At 269.409921 seconds, Adjusted mesh time to 229.97731 (Offset = 0) // Result of the line above it is perfectly acceptable so why did we call for this again?
// Especially as it took ages to complete
At 329.193346 seconds, Adjusted mesh time to 288.879509 (Offset = -1646) // 60 seconds pass and a good sync request and reply
At 389.201034 seconds, Adjusted mesh time to 348.885925 (Offset = -1275) // 60 seconds pass and a good sync request and reply
At 389.422462 seconds, Adjusted mesh time to 349.107350 (Offset = 0) // but there we are again 200ms later
At 449.230546 seconds, Adjusted mesh time to 408.912387 (Offset = -3048) // 60 seconds pass and a good sync request and reply
At 509.233926 seconds, Adjusted mesh time to 468.915665 (Offset = -104) // 60 seconds pass and a good sync request and reply
At 509.237931 seconds, Adjusted mesh time to 468.919756 (Offset = 88) // but there we are again 4ms later
At 569.247086 seconds, Adjusted mesh time to 528.927319 (Offset = -1592) // and again 9ms later
At 569.441576 seconds, Adjusted mesh time to 529.121810 (Offset = 0) // and a final one 200ms later but having taken ~200ms to complete
At 629.261349 seconds, Adjusted mesh time to 588.940388 (Offset = -1194) // 60 seconds pass and a good sync request and reply
At 689.271192 seconds, Adjusted mesh time to 648.950215 (Offset = -18) // 60 seconds pass and a good sync request and reply
At 689.454464 seconds, Adjusted mesh time to 649.133484 (Offset = 0) // followed by much delayed reply 180ms later
At 749.283317 seconds, Adjusted mesh time to 708.959752 (Offset = -2585) // 60 seconds pass and a good sync request and reply
At 809.292795 seconds, Adjusted mesh time to 768.968604 (Offset = -628) // 60 seconds pass and a good sync request and reply
At 809.382321 seconds, Adjusted mesh time to 769.58128 (Offset = 0) // just 90ms later we get another reply
At 869.305916 seconds, Adjusted mesh time to 828.979442 (Offset = -2281) // 60 seconds pass and a good sync request and reply
At 929.318240 seconds, Adjusted mesh time to 888.988970 (Offset = -2798) // 60 seconds pass and a good sync request and reply
At 929.342815 seconds, Adjusted mesh time to 889.1665 (Offset = -11878) // 24 ms later a delayed response results in false offset
At 929.687371 seconds, Adjusted mesh time to 889.346221 (Offset = 0) // followed an outlier response 340ms later
At 989.654979 seconds, Adjusted mesh time to 949.325719 (Offset = 11890) // Correction of false offset
At 989.861912 seconds, Adjusted mesh time to 949.532621 (Offset = -33) // so we would expect this retry 200ms or so later
At 1049.871452 seconds, Adjusted mesh time to 1009.540462 (Offset = -1697) // 60 seconds pass and a good sync request and reply
At 1050.311787 seconds, Adjusted mesh time to 1009.980799 (Offset = 0) // so why does this turn up later?
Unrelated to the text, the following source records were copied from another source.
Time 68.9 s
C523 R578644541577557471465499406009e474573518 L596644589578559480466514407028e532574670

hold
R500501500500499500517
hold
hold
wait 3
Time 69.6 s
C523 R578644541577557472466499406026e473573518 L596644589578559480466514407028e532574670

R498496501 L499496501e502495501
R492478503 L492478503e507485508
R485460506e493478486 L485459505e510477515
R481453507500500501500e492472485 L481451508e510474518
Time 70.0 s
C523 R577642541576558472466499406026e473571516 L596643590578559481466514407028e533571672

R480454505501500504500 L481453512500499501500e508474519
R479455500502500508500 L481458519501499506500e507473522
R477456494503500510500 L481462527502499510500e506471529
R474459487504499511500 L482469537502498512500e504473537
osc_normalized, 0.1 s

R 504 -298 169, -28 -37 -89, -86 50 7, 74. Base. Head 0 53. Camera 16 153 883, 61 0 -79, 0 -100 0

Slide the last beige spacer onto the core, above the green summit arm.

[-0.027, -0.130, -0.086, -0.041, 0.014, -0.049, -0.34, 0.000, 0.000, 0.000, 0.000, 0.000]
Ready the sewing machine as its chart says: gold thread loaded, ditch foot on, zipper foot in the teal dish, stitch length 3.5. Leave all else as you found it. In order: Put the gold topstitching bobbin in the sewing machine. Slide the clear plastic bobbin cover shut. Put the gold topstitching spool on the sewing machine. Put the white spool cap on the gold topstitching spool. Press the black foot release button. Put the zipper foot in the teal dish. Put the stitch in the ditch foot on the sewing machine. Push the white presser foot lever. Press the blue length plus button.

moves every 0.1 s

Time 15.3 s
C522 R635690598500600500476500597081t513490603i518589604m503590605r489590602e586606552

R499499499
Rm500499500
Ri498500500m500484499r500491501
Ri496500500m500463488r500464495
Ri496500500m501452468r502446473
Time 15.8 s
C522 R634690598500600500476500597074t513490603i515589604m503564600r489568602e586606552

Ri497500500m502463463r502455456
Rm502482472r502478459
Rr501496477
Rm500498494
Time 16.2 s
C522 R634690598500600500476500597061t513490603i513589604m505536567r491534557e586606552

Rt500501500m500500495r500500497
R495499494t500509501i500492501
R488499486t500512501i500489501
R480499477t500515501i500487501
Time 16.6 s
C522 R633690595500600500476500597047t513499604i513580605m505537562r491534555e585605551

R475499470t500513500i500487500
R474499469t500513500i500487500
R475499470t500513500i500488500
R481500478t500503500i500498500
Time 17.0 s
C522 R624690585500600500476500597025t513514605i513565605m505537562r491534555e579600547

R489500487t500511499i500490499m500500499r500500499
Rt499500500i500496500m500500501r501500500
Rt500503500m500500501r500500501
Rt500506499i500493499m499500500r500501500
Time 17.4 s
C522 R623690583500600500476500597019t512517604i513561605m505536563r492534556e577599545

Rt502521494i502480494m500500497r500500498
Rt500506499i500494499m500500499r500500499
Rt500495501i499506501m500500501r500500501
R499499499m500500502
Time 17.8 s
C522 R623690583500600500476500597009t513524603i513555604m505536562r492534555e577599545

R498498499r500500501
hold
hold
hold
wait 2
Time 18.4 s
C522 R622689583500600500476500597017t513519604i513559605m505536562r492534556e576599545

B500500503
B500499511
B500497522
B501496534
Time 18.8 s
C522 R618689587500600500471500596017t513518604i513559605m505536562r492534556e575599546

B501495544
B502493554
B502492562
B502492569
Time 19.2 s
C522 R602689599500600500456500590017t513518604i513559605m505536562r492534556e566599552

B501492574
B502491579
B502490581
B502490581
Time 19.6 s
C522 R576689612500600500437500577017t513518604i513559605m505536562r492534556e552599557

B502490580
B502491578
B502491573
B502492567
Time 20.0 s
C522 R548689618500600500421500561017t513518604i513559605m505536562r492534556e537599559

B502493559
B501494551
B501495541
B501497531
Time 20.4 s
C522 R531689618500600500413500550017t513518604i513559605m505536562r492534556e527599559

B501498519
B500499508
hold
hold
This is far from documented proof that there is an issue but it does appear from the additional replies that additional requests are being sent? Is this because the TIME_SYNC_INTERVAL is too low and is firing before the previous is complete. I doubt it is that simple.
What is clear is that turning on logging for S_TIME increases the reported round trip sync time from sub 1000us to a consistent 17500us and the problem goes away. Simply studying the problem affects the observations.
More work to be done but any ideas and suggestions welcome.